- Análise de GUDEA aponta que grande parte da repercussão online sobre o show do intervalo do Super Bowl foi alimentada por bots estrangeiros.
- Em estudo com 3,7 milhões de posts de mais de 1,2 milhão de usuários em 32 plataformas, apenas 3,7% das contas geraram 25,85% do conteúdo.
- A estratégia visava manter a discussão acesa, amplificando retórica polêmica para aprofundar divisões culturais e políticas nos EUA.
- O episódio ocorreu após controvérsia envolvendo Bad Bunny e causas associadas ao show, com programas concorrentes como o “All-American Halftime Show” buscando atrair públicos opostos.
- Autoridades e observadores citam impacto potencial para decisões de anunciantes e para a confiança da população em instituições, destacando risco de desinformação na opinião pública.
O que aconteceu envolve a repercussão online em torno da apresentação de Bad Bunny no intervalo do Super Bowl, em 8 de fevereiro. Relatórios apontam que grande parte da indignação virtual foi alimentada por bots estrangeiros de desinformação, que buscavam ampliar a divisão cultural e política nos EUA.

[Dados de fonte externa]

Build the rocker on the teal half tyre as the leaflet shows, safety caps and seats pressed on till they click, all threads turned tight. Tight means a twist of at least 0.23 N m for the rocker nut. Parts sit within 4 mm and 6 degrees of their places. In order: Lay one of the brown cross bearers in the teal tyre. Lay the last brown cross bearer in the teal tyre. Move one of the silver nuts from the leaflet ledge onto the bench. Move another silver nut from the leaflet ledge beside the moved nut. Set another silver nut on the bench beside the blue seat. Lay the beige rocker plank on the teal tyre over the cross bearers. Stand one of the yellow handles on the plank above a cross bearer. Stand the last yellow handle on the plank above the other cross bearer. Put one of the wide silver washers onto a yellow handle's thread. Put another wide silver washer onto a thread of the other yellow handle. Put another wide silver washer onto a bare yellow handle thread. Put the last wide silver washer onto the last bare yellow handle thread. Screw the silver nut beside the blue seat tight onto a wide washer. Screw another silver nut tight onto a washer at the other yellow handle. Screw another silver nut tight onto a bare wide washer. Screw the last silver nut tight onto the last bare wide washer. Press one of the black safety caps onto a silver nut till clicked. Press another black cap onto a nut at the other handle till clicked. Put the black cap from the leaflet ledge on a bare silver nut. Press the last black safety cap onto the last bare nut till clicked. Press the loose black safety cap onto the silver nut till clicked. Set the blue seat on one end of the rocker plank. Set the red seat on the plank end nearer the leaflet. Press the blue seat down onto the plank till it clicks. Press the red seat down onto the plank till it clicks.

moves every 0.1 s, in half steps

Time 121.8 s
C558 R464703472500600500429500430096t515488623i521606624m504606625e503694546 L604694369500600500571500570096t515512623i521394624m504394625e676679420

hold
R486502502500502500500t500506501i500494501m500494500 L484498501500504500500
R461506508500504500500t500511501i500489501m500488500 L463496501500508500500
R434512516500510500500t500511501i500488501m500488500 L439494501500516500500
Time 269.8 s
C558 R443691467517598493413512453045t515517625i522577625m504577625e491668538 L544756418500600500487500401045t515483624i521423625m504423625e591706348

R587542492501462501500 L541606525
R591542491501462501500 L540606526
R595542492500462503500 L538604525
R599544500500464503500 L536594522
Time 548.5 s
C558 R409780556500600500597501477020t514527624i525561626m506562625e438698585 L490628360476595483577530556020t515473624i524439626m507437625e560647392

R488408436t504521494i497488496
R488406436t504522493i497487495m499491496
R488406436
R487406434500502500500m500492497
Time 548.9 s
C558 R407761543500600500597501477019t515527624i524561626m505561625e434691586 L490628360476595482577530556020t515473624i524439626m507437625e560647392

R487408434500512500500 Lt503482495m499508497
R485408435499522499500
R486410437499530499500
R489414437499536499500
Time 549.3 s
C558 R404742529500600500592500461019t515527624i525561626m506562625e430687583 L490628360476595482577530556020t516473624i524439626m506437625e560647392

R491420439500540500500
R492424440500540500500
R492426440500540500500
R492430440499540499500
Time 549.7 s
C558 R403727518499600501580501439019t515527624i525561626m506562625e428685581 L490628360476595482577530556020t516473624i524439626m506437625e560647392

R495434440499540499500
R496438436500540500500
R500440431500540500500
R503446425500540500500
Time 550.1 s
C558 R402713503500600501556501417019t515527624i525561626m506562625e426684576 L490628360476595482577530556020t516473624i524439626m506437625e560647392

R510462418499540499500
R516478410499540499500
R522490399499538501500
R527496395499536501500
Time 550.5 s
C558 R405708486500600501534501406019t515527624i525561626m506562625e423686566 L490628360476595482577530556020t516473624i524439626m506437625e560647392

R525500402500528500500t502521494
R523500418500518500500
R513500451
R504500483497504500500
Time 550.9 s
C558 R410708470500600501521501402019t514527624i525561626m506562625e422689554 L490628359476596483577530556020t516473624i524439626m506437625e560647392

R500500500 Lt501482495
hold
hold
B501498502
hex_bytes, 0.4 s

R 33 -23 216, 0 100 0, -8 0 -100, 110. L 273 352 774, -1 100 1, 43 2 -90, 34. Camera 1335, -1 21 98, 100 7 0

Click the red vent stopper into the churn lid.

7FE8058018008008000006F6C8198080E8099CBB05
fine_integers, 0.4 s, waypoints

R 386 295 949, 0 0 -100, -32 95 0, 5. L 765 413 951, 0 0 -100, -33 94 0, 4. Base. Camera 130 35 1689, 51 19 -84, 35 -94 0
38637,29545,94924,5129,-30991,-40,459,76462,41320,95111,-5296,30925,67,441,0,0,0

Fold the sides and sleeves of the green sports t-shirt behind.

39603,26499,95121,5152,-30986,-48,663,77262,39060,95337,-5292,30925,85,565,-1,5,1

Segundo um relatório de GUDEA, analisa-se mais de 3,7 milhões de posts sobre Bad Bunny entre 14 de janeiro e 10 de fevereiro, de 1,2 milhão de usuários em 32 plataformas. Apenas 3,7% das contas geraram 25,85% do conteúdo, incluindo contas identificadas como bots estrangeiros.
A pesquisa também indica que a estratégia não visava apenas vencer discussões, mas manter o debate aceso, dificultando a identificação do que é real. O objetivo seria destabilizar a confiança nas instituições e reduzir a capacidade cívica da população.
Entre os envolvidos no debate, houve crítica a aspectos da apresentação que retratavam trabalhadores porto-riquenhos, além de controvérsias sobre a entrega de um Grammy a uma criança ligada a boatos de detenção pela imigração, embora os relatos sobre esse caso tenham se mostrado infundados.
A cobertura do tema ganhou contornos políticos com críticas de figuras conservadoras, como o ex-presidente Donald Trump, que classificou o show como incompatível com determinados padrões. O episódio também contou com uma resposta paralela de organizações conservadoras que veicularam programação própria durante o intervalo.
Em comparação internacional
A análise cita episódios anteriores de desinformação envolvendo celebridades, lembrando campanhas com figuras como Taylor Swift e outras personalidades, nas quais narrativas falsas teriam sido manipuladas para ampliar a divisão pública.
Keith Presley, CEO da GUDEA, afirma que a tática é criar uma dinâmica de conflito contínuo na sociedade, dificultando a distinção entre conteúdo autêntico e fabricado. A empresa alerta que anunciantes também podem ser impactados por dados não confiáveis usados para decisões de investimento.
Em relação ao contexto do Super Bowl, não há confirmação de que uma entidade estrangeira específica tenha provocado a avalanche de desinformação. O relatório ressalta a necessidade de cautela ao interpretar padrões de engajamento em plataformas digitais e reforça a importância de fontes confiáveis.